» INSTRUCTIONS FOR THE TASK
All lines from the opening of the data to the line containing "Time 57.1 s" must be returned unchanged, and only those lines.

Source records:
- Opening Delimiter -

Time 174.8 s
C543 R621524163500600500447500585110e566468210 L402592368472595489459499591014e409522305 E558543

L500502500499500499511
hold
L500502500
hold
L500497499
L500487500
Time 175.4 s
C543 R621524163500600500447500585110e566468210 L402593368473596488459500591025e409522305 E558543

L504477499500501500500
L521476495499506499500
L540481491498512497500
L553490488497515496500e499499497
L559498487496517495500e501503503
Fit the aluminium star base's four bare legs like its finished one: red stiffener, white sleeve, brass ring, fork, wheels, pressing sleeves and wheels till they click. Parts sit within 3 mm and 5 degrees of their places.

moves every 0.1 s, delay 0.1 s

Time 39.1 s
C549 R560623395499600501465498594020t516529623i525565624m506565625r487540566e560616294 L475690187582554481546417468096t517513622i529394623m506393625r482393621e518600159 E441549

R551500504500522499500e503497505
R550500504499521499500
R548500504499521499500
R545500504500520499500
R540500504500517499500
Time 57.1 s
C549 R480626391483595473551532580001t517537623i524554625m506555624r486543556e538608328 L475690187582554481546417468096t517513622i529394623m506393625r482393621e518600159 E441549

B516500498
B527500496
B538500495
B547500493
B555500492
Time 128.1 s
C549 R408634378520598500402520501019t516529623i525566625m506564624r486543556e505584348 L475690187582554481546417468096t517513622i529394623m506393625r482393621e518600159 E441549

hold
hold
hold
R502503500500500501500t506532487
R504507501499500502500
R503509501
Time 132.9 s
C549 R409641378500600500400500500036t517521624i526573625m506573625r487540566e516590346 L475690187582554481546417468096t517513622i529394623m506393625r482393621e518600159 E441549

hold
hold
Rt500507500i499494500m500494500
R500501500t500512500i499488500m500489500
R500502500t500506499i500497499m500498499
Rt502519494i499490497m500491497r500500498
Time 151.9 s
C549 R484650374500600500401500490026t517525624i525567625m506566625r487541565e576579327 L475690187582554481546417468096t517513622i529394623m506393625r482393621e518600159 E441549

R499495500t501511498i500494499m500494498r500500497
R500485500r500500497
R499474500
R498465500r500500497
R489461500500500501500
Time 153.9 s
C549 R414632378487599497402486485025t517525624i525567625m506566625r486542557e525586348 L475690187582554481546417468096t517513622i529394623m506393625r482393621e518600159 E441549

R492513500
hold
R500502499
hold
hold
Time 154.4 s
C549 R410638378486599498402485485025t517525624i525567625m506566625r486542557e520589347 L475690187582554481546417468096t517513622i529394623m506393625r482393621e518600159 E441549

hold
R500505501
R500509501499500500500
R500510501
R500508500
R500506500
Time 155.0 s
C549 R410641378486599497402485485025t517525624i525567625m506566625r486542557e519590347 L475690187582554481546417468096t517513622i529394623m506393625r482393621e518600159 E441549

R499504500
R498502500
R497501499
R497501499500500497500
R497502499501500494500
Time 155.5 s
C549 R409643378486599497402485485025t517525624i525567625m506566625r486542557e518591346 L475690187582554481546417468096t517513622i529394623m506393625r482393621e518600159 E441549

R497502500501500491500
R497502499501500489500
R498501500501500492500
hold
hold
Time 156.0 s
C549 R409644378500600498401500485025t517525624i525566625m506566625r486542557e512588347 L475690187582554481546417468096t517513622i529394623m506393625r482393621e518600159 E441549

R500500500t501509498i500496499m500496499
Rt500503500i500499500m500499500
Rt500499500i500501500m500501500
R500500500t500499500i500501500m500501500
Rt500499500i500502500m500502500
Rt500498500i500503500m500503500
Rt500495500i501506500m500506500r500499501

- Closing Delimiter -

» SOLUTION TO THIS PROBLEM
Time 174.8 s
C543 R621524163500600500447500585110e566468210 L402592368472595489459499591014e409522305 E558543

L500502500499500499511
hold
L500502500
hold
L500497499
L500487500
Time 175.4 s
C543 R621524163500600500447500585110e566468210 L402593368473596488459500591025e409522305 E558543

L504477499500501500500
L521476495499506499500
L540481491498512497500
L553490488497515496500e499499497
L559498487496517495500e501503503
Fit the aluminium star base's four bare legs like its finished one: red stiffener, white sleeve, brass ring, fork, wheels, pressing sleeves and wheels till they click. Parts sit within 3 mm and 5 degrees of their places.

moves every 0.1 s, delay 0.1 s

Time 39.1 s
C549 R560623395499600501465498594020t516529623i525565624m506565625r487540566e560616294 L475690187582554481546417468096t517513622i529394623m506393625r482393621e518600159 E441549

R551500504500522499500e503497505
R550500504499521499500
R548500504499521499500
R545500504500520499500
R540500504500517499500
Time 57.1 s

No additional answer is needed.